One common feature of companies’ websites with both physical stores and online presence is the “pick up in store”.

This service implies that the website should be aware if an item is available in every store, so probably a call to some kind of API is made to get this information.

Each website threats this information differently, there might be some websites that check only if an item is available or not, while others know the exact number available of a single store, showing it also to the customer. That’s the case of Leroy Merlin in Italy, a popular home improvement retailer.

[

](https://substackcdn.com/image/fetch/f_auto,q_auto:good,fl_progressive:steep/https%3A%2F%2Fsubstack-post-media.s3.amazonaws.com%2Fpublic%2Fimages%2Fab574e93-49ce-4b59-8318-7be5455f2e5a_812x1614.png)

Leroy Merlin Italy

In other cases, similarly to what we’ve already seen in our IKEA post, the exact number of items available is hidden in the internal API calls a website makes to check the inventory levels.

After playing around on the website for some time, I found out that this is the case also for Lowe’s website. When scrolling the product list page of a category, we can intercept from the console an API call that returns a JSON with some exciting data.

[

](https://substackcdn.com/image/fetch/f_auto,q_auto:good,fl_progressive:steep/https%3A%2F%2Fsubstack-post-media.s3.amazonaws.com%2Fpublic%2Fimages%2Fb848e77b-9ade-47fa-9f1c-a0706eaa36f5_780x838.png)

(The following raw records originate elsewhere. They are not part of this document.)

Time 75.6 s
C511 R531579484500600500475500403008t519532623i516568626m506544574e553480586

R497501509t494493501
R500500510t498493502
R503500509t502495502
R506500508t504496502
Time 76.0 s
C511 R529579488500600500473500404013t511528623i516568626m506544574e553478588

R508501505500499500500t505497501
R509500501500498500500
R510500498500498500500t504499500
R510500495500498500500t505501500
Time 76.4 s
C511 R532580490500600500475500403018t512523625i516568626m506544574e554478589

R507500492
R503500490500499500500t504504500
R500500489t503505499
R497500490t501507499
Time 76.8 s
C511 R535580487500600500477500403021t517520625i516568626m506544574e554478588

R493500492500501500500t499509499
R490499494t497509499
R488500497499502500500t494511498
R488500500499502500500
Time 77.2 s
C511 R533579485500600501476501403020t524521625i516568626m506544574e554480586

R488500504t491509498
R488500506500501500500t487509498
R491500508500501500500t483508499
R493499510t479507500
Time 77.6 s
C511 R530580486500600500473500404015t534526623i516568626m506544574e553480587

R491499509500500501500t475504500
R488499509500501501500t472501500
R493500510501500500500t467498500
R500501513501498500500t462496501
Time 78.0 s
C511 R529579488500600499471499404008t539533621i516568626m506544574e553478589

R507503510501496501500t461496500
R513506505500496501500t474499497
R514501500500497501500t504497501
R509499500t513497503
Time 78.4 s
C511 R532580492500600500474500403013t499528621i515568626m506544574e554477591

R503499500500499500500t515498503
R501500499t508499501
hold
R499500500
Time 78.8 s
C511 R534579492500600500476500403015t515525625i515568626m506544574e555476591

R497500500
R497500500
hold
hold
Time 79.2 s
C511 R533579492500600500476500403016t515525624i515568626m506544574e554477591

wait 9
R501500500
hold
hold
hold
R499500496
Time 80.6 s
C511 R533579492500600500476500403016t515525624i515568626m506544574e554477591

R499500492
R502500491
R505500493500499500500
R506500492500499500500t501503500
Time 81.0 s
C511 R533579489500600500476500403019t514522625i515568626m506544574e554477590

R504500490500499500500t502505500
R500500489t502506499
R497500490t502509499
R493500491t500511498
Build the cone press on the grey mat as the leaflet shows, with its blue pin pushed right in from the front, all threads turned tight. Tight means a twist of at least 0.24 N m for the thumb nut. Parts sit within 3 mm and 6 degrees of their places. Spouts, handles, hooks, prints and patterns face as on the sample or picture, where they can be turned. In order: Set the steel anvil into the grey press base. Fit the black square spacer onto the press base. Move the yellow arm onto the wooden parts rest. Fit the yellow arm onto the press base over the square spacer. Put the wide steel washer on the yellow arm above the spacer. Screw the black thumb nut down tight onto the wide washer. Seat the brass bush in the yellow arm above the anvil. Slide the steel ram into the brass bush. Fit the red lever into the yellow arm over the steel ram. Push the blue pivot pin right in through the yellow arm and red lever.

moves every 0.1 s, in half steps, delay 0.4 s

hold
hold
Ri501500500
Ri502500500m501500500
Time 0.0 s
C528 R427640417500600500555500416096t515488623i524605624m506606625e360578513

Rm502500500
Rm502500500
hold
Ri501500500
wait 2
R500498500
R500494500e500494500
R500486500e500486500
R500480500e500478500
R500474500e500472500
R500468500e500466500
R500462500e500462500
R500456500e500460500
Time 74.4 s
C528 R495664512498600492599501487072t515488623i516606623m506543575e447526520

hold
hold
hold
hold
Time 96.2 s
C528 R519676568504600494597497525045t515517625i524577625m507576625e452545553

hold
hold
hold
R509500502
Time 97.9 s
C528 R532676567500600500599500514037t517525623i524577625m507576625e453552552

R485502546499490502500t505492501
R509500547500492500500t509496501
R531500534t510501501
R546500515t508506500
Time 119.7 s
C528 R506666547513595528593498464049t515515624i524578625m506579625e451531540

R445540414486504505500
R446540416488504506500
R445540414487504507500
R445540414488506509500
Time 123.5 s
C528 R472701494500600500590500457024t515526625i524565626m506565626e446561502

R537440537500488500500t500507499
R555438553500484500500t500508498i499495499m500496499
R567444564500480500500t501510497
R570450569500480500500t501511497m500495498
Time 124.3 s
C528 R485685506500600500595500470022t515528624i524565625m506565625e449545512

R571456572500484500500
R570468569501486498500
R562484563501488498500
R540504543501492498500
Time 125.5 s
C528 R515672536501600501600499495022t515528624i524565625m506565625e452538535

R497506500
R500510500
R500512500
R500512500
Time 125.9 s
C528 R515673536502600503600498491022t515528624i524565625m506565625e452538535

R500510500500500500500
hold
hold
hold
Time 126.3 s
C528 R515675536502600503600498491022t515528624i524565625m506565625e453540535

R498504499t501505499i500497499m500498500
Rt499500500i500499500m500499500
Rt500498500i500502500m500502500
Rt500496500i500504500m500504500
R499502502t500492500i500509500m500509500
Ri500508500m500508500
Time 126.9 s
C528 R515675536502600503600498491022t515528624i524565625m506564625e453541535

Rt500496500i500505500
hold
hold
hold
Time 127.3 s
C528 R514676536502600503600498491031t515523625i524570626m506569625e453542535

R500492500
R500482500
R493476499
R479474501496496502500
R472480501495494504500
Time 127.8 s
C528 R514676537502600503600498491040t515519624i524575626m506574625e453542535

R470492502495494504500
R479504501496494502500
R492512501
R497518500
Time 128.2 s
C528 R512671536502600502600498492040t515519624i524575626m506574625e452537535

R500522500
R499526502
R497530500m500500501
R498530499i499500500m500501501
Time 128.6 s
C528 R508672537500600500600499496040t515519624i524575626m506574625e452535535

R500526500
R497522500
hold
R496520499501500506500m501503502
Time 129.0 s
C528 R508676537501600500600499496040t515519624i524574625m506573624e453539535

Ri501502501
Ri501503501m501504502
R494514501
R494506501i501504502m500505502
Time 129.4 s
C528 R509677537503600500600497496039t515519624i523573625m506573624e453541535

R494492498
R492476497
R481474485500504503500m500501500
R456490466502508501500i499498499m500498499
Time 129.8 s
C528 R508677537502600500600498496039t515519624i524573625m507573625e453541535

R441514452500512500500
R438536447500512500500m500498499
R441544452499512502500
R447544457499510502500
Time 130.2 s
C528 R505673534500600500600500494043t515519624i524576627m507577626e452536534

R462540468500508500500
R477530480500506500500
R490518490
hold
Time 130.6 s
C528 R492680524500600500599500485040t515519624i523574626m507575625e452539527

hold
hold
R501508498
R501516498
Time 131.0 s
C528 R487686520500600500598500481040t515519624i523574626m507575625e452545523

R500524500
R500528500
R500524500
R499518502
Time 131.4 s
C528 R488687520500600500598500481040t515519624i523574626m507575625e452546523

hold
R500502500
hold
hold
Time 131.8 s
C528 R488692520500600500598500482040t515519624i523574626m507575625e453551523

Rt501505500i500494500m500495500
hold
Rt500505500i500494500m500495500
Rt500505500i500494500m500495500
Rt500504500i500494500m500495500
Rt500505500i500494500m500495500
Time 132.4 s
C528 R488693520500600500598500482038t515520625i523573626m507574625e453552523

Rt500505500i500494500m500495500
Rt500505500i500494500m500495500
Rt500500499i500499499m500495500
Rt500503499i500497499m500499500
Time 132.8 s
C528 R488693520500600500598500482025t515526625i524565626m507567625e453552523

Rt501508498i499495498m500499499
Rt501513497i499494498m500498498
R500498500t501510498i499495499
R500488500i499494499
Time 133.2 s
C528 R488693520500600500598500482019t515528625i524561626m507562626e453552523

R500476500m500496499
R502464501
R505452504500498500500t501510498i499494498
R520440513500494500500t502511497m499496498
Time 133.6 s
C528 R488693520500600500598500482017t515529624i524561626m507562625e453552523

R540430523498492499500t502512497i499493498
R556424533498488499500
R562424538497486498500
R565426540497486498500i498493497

Given that the quantity changes when we select another store and refers to the pickup option, we can reasonably think that the TotalQty number highlighted refers to the inventory level for the selected product in a particular store or warehouse.

Now we have discovered that there’s valuable information hidden between the API calls, we need to understand how difficult is to extract it at the desired scale.

From a quick view on Wappalyzer, the only anti-bot solution protecting the website is Akamai, so probably we could use Scrapy with a good proxy rotation.

[

](https://substackcdn.com/image/fetch/f_auto,q_auto:good,fl_progressive:steep/https%3A%2F%2Fsubstack-post-media.s3.amazonaws.com%2Fpublic%2Fimages%2F866c9317-3dca-4541-8c5b-e2f4ab73aa77_256x206.png)

Implementing the scraper

Inspecting the website’s behavior, we can say that we’ll need two key pieces of information to get the most out of it.

The API call mentioned before has this format:

https://www.lowes.com/pl/Refrigerators-Appliances/4294857973/products?offset=24&adjustedNextOffset=22&nearByStores=2291,2496,2265,2536,2514&ac=false

We have the product list category as a starting point and then the codes of the stores where to check the inventory.

Given this, we can split the scraping task into two parts:

  • building the store list

  • given a category and a store, crawl the whole category using the API

Building the store list

This is the easiest part, using the right tools. I’ve noticed that simply using residential proxies to rotate IPs was not enough, since my Scrapy requests were blocked from the first one.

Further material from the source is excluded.